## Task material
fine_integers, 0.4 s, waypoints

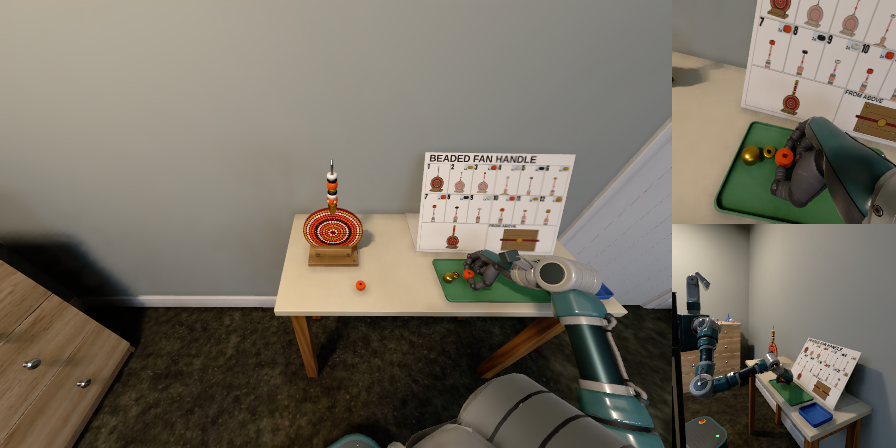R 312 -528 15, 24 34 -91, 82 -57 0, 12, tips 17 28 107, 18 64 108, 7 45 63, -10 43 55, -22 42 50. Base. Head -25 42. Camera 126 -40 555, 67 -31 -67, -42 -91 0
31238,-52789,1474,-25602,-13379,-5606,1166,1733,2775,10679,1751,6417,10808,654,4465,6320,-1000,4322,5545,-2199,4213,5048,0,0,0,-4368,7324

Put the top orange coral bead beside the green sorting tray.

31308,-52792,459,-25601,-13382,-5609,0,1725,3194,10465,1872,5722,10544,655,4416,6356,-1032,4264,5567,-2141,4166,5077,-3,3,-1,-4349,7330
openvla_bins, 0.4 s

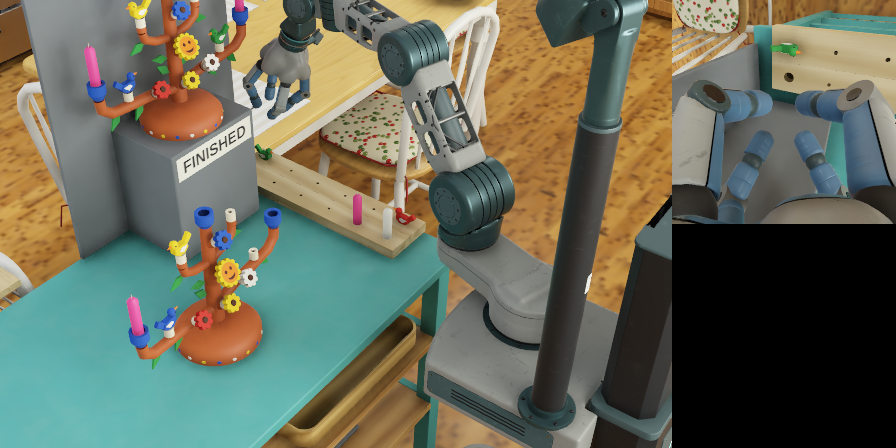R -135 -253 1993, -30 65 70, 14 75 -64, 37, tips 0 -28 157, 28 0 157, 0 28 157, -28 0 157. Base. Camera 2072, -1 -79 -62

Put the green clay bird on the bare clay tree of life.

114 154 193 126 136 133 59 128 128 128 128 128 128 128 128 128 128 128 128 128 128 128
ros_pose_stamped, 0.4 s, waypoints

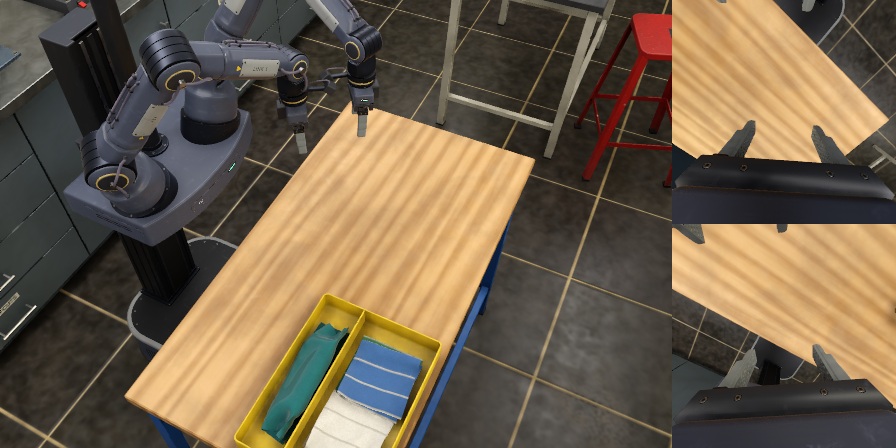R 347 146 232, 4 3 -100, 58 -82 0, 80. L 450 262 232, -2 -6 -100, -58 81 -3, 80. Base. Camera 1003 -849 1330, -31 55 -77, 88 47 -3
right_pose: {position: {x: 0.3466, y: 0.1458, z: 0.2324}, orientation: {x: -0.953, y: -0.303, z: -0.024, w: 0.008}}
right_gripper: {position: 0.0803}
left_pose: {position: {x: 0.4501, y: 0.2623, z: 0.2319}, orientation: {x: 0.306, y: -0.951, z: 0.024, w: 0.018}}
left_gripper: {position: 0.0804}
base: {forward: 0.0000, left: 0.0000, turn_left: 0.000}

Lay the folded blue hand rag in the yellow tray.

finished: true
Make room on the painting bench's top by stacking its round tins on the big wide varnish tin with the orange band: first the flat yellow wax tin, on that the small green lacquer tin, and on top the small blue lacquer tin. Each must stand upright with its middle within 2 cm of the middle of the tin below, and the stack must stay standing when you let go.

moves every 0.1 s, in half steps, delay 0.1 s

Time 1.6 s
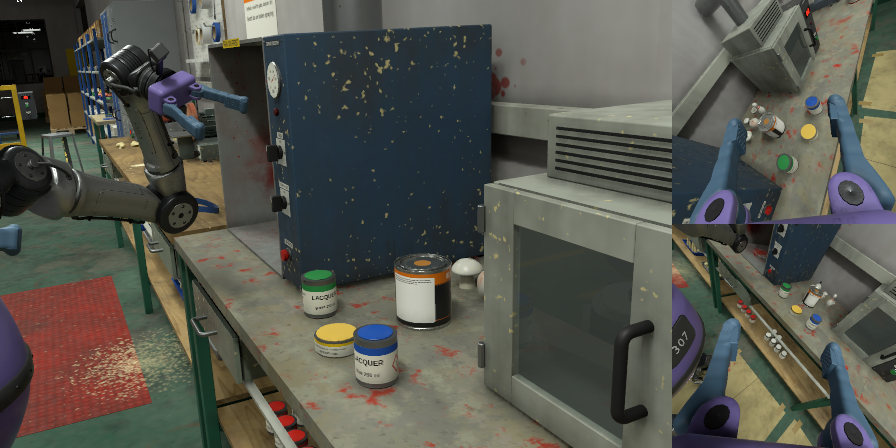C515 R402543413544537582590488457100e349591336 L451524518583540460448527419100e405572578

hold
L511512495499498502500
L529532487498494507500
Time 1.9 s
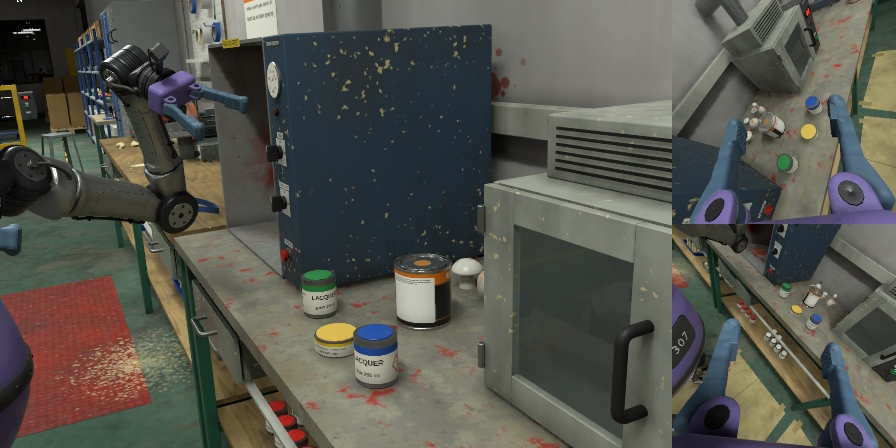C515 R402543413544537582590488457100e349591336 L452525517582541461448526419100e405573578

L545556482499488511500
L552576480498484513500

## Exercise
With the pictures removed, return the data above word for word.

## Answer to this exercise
fine_integers, 0.4 s, waypoints

R 312 -528 15, 24 34 -91, 82 -57 0, 12, tips 17 28 107, 18 64 108, 7 45 63, -10 43 55, -22 42 50. Base. Head -25 42. Camera 126 -40 555, 67 -31 -67, -42 -91 0
31238,-52789,1474,-25602,-13379,-5606,1166,1733,2775,10679,1751,6417,10808,654,4465,6320,-1000,4322,5545,-2199,4213,5048,0,0,0,-4368,7324

Put the top orange coral bead beside the green sorting tray.

31308,-52792,459,-25601,-13382,-5609,0,1725,3194,10465,1872,5722,10544,655,4416,6356,-1032,4264,5567,-2141,4166,5077,-3,3,-1,-4349,7330
openvla_bins, 0.4 s

R -135 -253 1993, -30 65 70, 14 75 -64, 37, tips 0 -28 157, 28 0 157, 0 28 157, -28 0 157. Base. Camera 2072, -1 -79 -62

Put the green clay bird on the bare clay tree of life.

114 154 193 126 136 133 59 128 128 128 128 128 128 128 128 128 128 128 128 128 128 128
ros_pose_stamped, 0.4 s, waypoints

R 347 146 232, 4 3 -100, 58 -82 0, 80. L 450 262 232, -2 -6 -100, -58 81 -3, 80. Base. Camera 1003 -849 1330, -31 55 -77, 88 47 -3
right_pose: {position: {x: 0.3466, y: 0.1458, z: 0.2324}, orientation: {x: -0.953, y: -0.303, z: -0.024, w: 0.008}}
right_gripper: {position: 0.0803}
left_pose: {position: {x: 0.4501, y: 0.2623, z: 0.2319}, orientation: {x: 0.306, y: -0.951, z: 0.024, w: 0.018}}
left_gripper: {position: 0.0804}
base: {forward: 0.0000, left: 0.0000, turn_left: 0.000}

Lay the folded blue hand rag in the yellow tray.

finished: true
Make room on the painting bench's top by stacking its round tins on the big wide varnish tin with the orange band: first the flat yellow wax tin, on that the small green lacquer tin, and on top the small blue lacquer tin. Each must stand upright with its middle within 2 cm of the middle of the tin below, and the stack must stay standing when you let go.

moves every 0.1 s, in half steps, delay 0.1 s

Time 1.6 s
C515 R402543413544537582590488457100e349591336 L451524518583540460448527419100e405572578

hold
L511512495499498502500
L529532487498494507500
Time 1.9 s
C515 R402543413544537582590488457100e349591336 L452525517582541461448526419100e405573578

L545556482499488511500
L552576480498484513500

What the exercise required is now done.